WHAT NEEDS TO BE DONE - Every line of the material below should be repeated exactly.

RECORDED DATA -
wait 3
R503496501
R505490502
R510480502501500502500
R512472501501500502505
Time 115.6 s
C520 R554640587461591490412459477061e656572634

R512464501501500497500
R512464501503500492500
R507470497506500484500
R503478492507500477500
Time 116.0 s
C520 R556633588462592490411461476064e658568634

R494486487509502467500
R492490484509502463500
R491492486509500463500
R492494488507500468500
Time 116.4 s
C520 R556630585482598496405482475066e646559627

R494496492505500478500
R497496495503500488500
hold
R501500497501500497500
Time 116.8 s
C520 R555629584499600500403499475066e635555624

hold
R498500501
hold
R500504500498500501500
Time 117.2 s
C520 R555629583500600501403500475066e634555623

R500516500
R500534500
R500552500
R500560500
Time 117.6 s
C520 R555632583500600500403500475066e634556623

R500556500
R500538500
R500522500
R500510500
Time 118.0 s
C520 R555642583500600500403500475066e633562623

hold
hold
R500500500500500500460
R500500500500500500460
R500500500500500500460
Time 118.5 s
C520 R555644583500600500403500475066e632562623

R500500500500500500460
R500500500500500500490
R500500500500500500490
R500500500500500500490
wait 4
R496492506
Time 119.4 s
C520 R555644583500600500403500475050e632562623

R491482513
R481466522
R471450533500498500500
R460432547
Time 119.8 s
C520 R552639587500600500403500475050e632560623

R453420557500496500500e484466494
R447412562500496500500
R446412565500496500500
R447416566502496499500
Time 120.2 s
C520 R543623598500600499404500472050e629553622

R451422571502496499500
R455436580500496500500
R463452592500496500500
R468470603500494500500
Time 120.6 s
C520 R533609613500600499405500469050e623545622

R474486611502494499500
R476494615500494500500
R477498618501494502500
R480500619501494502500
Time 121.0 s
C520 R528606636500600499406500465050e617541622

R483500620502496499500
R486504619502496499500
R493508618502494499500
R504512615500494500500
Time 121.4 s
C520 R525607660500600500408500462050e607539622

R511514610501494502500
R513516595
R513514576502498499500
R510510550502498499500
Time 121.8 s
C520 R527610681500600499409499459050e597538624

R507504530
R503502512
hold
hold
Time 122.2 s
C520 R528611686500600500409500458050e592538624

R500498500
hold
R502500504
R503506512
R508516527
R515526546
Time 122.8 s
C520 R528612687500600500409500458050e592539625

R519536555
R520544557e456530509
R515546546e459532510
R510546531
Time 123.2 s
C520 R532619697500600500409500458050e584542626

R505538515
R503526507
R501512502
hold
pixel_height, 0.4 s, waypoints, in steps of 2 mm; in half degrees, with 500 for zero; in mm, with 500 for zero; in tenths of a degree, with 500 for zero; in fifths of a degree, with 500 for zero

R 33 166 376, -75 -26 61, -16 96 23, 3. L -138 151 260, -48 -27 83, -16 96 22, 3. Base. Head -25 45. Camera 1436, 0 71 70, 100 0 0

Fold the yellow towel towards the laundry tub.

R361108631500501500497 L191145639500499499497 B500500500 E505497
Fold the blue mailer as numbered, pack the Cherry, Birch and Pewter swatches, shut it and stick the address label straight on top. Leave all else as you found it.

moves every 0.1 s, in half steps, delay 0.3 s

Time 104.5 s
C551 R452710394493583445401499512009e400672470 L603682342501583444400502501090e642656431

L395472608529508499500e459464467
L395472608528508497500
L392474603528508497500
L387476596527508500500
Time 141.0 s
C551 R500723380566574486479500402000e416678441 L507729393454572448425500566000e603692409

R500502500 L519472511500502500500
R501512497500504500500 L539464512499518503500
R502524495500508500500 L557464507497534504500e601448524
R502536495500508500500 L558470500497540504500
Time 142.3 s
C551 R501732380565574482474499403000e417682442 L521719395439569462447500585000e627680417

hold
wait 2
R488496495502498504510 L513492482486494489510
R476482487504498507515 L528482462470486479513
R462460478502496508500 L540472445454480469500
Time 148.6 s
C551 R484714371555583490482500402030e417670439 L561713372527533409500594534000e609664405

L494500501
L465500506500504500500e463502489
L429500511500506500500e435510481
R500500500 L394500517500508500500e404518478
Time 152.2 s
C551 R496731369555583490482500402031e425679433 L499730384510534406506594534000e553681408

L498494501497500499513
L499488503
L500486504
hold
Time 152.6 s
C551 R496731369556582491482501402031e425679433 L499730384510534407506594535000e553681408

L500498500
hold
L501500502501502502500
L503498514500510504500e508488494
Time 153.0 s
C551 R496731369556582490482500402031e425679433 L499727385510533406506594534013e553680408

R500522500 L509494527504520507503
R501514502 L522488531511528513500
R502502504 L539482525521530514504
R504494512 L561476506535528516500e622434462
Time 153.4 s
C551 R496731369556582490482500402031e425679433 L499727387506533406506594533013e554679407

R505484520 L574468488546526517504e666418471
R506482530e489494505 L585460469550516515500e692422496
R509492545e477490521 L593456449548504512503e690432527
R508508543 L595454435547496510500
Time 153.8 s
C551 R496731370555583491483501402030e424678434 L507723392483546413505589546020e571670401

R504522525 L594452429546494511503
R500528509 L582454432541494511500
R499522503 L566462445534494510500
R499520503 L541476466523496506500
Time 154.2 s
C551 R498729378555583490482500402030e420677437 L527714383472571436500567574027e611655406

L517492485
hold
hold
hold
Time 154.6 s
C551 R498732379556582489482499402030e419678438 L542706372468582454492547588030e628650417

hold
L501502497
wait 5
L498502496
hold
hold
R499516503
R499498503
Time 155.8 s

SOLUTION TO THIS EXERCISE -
wait 3
R503496501
R505490502
R510480502501500502500
R512472501501500502505
Time 115.6 s
C520 R554640587461591490412459477061e656572634

R512464501501500497500
R512464501503500492500
R507470497506500484500
R503478492507500477500
Time 116.0 s
C520 R556633588462592490411461476064e658568634

R494486487509502467500
R492490484509502463500
R491492486509500463500
R492494488507500468500
Time 116.4 s
C520 R556630585482598496405482475066e646559627

R494496492505500478500
R497496495503500488500
hold
R501500497501500497500
Time 116.8 s
C520 R555629584499600500403499475066e635555624

hold
R498500501
hold
R500504500498500501500
Time 117.2 s
C520 R555629583500600501403500475066e634555623

R500516500
R500534500
R500552500
R500560500
Time 117.6 s
C520 R555632583500600500403500475066e634556623

R500556500
R500538500
R500522500
R500510500
Time 118.0 s
C520 R555642583500600500403500475066e633562623

hold
hold
R500500500500500500460
R500500500500500500460
R500500500500500500460
Time 118.5 s
C520 R555644583500600500403500475066e632562623

R500500500500500500460
R500500500500500500490
R500500500500500500490
R500500500500500500490
wait 4
R496492506
Time 119.4 s
C520 R555644583500600500403500475050e632562623

R491482513
R481466522
R471450533500498500500
R460432547
Time 119.8 s
C520 R552639587500600500403500475050e632560623

R453420557500496500500e484466494
R447412562500496500500
R446412565500496500500
R447416566502496499500
Time 120.2 s
C520 R543623598500600499404500472050e629553622

R451422571502496499500
R455436580500496500500
R463452592500496500500
R468470603500494500500
Time 120.6 s
C520 R533609613500600499405500469050e623545622

R474486611502494499500
R476494615500494500500
R477498618501494502500
R480500619501494502500
Time 121.0 s
C520 R528606636500600499406500465050e617541622

R483500620502496499500
R486504619502496499500
R493508618502494499500
R504512615500494500500
Time 121.4 s
C520 R525607660500600500408500462050e607539622

R511514610501494502500
R513516595
R513514576502498499500
R510510550502498499500
Time 121.8 s
C520 R527610681500600499409499459050e597538624

R507504530
R503502512
hold
hold
Time 122.2 s
C520 R528611686500600500409500458050e592538624

R500498500
hold
R502500504
R503506512
R508516527
R515526546
Time 122.8 s
C520 R528612687500600500409500458050e592539625

R519536555
R520544557e456530509
R515546546e459532510
R510546531
Time 123.2 s
C520 R532619697500600500409500458050e584542626

R505538515
R503526507
R501512502
hold
pixel_height, 0.4 s, waypoints, in steps of 2 mm; in half degrees, with 500 for zero; in mm, with 500 for zero; in tenths of a degree, with 500 for zero; in fifths of a degree, with 500 for zero

R 33 166 376, -75 -26 61, -16 96 23, 3. L -138 151 260, -48 -27 83, -16 96 22, 3. Base. Head -25 45. Camera 1436, 0 71 70, 100 0 0

Fold the yellow towel towards the laundry tub.

R361108631500501500497 L191145639500499499497 B500500500 E505497
Fold the blue mailer as numbered, pack the Cherry, Birch and Pewter swatches, shut it and stick the address label straight on top. Leave all else as you found it.

moves every 0.1 s, in half steps, delay 0.3 s

Time 104.5 s
C551 R452710394493583445401499512009e400672470 L603682342501583444400502501090e642656431

L395472608529508499500e459464467
L395472608528508497500
L392474603528508497500
L387476596527508500500
Time 141.0 s
C551 R500723380566574486479500402000e416678441 L507729393454572448425500566000e603692409

R500502500 L519472511500502500500
R501512497500504500500 L539464512499518503500
R502524495500508500500 L557464507497534504500e601448524
R502536495500508500500 L558470500497540504500
Time 142.3 s
C551 R501732380565574482474499403000e417682442 L521719395439569462447500585000e627680417

hold
wait 2
R488496495502498504510 L513492482486494489510
R476482487504498507515 L528482462470486479513
R462460478502496508500 L540472445454480469500
Time 148.6 s
C551 R484714371555583490482500402030e417670439 L561713372527533409500594534000e609664405

L494500501
L465500506500504500500e463502489
L429500511500506500500e435510481
R500500500 L394500517500508500500e404518478
Time 152.2 s
C551 R496731369555583490482500402031e425679433 L499730384510534406506594534000e553681408

L498494501497500499513
L499488503
L500486504
hold
Time 152.6 s
C551 R496731369556582491482501402031e425679433 L499730384510534407506594535000e553681408

L500498500
hold
L501500502501502502500
L503498514500510504500e508488494
Time 153.0 s
C551 R496731369556582490482500402031e425679433 L499727385510533406506594534013e553680408

R500522500 L509494527504520507503
R501514502 L522488531511528513500
R502502504 L539482525521530514504
R504494512 L561476506535528516500e622434462
Time 153.4 s
C551 R496731369556582490482500402031e425679433 L499727387506533406506594533013e554679407

R505484520 L574468488546526517504e666418471
R506482530e489494505 L585460469550516515500e692422496
R509492545e477490521 L593456449548504512503e690432527
R508508543 L595454435547496510500
Time 153.8 s
C551 R496731370555583491483501402030e424678434 L507723392483546413505589546020e571670401

R504522525 L594452429546494511503
R500528509 L582454432541494511500
R499522503 L566462445534494510500
R499520503 L541476466523496506500
Time 154.2 s
C551 R498729378555583490482500402030e420677437 L527714383472571436500567574027e611655406

L517492485
hold
hold
hold
Time 154.6 s
C551 R498732379556582489482499402030e419678438 L542706372468582454492547588030e628650417

hold
L501502497
wait 5
L498502496
hold
hold
R499516503
R499498503
Time 155.8 s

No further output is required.